What the PUC approved and who it hits
The commission adopted a new Schedule 96 and other tariff changes under HB 3546, the POWER Act. The result: very large customers — projects that draw 20 megawatts or more — will see average electricity charges jump by about 29 percent. Meanwhile, residential customers in PGE territory will get a modest average cut of about 1.3 percent, roughly $1.91 a month for a typical household. The change affects nearly a million customers in the service area and is built to make big, lumpy loads pay for the grid upgrades they force.
Why regulators did it
Regulators say the grid is strained when hyperscale projects arrive with huge power demands. PUC Chair Letha Tawney put it plainly: “These changes ensure that costs created by data centers in PGE’s territory are more accurately reflected in their rates. By putting this structure in place now, we are getting ahead of a bigger issue, enabling responsible data centers to pay their own way, and protecting customers from higher costs in the future.” Portland General Electric’s Chief Customer Officer John McFarland backed that view, saying the framework protects affordability while allowing responsible growth.

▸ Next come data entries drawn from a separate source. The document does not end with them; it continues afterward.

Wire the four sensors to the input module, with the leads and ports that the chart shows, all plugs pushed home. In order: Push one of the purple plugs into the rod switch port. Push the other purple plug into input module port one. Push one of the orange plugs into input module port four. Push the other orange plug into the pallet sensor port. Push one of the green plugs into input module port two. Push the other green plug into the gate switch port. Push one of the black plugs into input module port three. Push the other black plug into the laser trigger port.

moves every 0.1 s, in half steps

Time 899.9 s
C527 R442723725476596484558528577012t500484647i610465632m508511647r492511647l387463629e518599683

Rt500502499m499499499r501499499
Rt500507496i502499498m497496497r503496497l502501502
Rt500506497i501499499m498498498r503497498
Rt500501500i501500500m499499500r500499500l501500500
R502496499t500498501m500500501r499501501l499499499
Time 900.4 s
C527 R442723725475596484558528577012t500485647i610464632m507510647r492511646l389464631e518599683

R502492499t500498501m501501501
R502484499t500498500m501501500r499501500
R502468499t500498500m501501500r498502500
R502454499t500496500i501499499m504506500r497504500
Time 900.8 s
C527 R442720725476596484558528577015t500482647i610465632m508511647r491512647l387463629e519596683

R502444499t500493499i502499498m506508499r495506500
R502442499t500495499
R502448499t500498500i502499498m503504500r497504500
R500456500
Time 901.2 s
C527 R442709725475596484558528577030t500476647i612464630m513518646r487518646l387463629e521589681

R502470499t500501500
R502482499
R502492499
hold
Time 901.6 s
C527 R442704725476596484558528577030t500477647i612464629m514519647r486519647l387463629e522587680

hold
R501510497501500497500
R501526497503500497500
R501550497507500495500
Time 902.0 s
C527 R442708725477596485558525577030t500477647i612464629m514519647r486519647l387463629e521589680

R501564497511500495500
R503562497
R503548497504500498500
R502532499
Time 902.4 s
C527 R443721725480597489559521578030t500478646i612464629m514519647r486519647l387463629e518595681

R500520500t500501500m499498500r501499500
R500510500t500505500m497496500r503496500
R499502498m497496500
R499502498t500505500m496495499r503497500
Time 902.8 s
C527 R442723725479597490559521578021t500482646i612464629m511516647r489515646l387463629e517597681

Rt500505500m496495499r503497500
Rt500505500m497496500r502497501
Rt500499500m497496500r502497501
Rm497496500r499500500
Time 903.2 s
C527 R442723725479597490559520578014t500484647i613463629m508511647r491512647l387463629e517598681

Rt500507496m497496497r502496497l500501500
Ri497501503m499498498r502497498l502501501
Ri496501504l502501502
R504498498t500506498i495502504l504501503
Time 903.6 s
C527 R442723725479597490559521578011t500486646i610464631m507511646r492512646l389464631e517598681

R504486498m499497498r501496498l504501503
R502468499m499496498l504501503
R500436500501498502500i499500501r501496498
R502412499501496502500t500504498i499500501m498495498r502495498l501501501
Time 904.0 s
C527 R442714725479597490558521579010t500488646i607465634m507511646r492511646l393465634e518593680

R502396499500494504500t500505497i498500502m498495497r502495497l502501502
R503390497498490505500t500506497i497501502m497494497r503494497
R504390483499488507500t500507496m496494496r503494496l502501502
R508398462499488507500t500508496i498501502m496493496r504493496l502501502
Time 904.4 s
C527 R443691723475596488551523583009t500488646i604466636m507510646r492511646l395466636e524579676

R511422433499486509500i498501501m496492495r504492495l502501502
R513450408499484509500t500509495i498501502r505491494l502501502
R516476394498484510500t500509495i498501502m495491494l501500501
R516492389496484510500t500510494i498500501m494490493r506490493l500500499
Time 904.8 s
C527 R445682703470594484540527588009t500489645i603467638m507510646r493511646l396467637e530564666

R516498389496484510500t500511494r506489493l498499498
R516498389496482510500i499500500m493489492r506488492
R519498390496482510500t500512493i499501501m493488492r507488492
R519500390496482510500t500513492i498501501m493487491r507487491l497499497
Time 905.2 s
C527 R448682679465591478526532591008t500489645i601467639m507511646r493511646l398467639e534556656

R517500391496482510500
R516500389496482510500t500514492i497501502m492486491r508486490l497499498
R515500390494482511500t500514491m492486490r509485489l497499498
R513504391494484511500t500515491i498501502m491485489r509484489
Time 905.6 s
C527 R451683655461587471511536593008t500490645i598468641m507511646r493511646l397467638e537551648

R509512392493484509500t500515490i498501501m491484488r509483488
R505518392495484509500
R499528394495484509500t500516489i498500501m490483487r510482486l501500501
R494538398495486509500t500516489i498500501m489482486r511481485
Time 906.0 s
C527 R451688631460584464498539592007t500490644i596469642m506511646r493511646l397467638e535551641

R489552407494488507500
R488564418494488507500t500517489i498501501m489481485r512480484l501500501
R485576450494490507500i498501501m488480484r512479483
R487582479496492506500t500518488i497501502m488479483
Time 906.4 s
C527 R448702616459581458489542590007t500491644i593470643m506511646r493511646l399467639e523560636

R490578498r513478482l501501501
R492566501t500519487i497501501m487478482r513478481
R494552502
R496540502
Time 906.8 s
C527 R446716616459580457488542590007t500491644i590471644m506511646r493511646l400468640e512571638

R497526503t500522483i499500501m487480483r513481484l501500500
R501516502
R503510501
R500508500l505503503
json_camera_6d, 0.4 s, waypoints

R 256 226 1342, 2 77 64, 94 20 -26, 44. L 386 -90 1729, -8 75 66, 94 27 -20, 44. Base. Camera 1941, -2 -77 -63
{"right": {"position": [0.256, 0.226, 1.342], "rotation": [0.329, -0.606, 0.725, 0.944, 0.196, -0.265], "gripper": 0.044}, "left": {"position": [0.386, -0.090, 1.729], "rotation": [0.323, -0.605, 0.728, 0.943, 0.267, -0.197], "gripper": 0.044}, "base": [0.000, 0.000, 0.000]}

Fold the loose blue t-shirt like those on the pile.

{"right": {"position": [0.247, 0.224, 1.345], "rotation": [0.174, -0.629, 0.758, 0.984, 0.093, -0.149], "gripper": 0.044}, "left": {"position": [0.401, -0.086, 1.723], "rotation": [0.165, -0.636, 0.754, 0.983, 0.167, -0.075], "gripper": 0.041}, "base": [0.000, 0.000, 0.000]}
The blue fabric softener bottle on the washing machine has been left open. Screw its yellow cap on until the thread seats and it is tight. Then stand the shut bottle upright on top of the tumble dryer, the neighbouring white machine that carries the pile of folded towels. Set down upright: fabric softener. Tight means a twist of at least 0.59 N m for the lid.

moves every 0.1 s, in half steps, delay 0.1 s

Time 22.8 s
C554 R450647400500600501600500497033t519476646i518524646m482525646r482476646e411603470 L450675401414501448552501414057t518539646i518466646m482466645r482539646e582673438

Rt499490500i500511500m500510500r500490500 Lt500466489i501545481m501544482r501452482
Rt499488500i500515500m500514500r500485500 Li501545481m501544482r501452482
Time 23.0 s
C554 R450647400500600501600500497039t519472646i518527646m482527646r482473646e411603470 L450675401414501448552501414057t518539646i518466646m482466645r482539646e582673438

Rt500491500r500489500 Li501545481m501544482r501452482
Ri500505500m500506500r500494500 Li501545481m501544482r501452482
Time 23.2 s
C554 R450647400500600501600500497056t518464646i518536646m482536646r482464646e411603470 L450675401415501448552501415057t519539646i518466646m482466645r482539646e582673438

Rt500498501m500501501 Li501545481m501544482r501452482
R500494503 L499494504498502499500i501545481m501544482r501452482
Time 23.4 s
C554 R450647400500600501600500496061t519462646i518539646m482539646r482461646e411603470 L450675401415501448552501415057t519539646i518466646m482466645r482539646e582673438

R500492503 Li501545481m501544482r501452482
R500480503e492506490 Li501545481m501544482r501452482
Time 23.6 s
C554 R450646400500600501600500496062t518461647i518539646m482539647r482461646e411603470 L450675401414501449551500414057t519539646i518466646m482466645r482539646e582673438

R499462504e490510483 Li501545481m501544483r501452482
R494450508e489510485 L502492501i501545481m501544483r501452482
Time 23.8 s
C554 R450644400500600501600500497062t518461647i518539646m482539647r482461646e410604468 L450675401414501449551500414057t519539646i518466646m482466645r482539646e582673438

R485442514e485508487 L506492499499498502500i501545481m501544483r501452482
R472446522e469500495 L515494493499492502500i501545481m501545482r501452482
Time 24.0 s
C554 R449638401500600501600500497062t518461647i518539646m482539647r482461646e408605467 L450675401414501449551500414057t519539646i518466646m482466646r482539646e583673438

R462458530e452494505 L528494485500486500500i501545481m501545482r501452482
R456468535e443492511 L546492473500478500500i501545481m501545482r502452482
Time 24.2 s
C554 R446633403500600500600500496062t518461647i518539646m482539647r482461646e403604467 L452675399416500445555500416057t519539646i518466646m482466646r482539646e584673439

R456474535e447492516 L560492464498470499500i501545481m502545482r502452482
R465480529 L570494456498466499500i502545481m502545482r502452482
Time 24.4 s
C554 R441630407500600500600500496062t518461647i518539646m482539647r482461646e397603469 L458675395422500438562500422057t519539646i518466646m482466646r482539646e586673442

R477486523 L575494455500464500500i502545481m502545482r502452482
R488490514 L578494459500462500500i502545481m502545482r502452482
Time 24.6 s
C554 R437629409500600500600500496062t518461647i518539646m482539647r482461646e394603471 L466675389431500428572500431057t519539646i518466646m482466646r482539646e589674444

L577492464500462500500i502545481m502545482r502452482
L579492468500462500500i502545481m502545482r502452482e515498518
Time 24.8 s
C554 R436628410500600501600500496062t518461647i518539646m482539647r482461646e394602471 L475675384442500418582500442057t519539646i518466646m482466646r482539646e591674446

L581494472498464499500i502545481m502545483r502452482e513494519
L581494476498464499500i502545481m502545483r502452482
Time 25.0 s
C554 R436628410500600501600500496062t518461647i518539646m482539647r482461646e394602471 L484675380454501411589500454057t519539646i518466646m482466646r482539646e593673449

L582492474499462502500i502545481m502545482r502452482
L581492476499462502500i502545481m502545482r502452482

So the rule mixes demand charges, minimums, and new contract terms so ratepayers don’t end up footing the bill for private expansions.
Impact on data centers, developers, and policy
Make no mistake: this will change project math. Higher ongoing power bills, stricter contract terms, exit fees, and requirements to cover distribution upgrades can chill some proposals or push developers to other states. It also sets a precedent — other states watching their grids strain may copy Oregon’s playbook. Regulators even tied some approvals to emissions and clean-energy commitments, folding rate design into broader climate and grid planning. For companies used to low-cost power and quick approvals, this is a wake-up call.
As a conservative, I’m for protecting households from surprise bills. Let the market work, but don’t socialize private infrastructure costs. Still, regulators should be careful not to turn predictable rules into a ransom note that scares investment away. Big tech paying its fair share is a simple idea — almost quaint, really — but it needs clear, stable rules so states can protect consumers without chasing jobs out the door. Oregon’s move is a step toward that balance; now the test will be whether it actually keeps bills low and investment sensible, or simply makes projects more expensive and counties grumpy.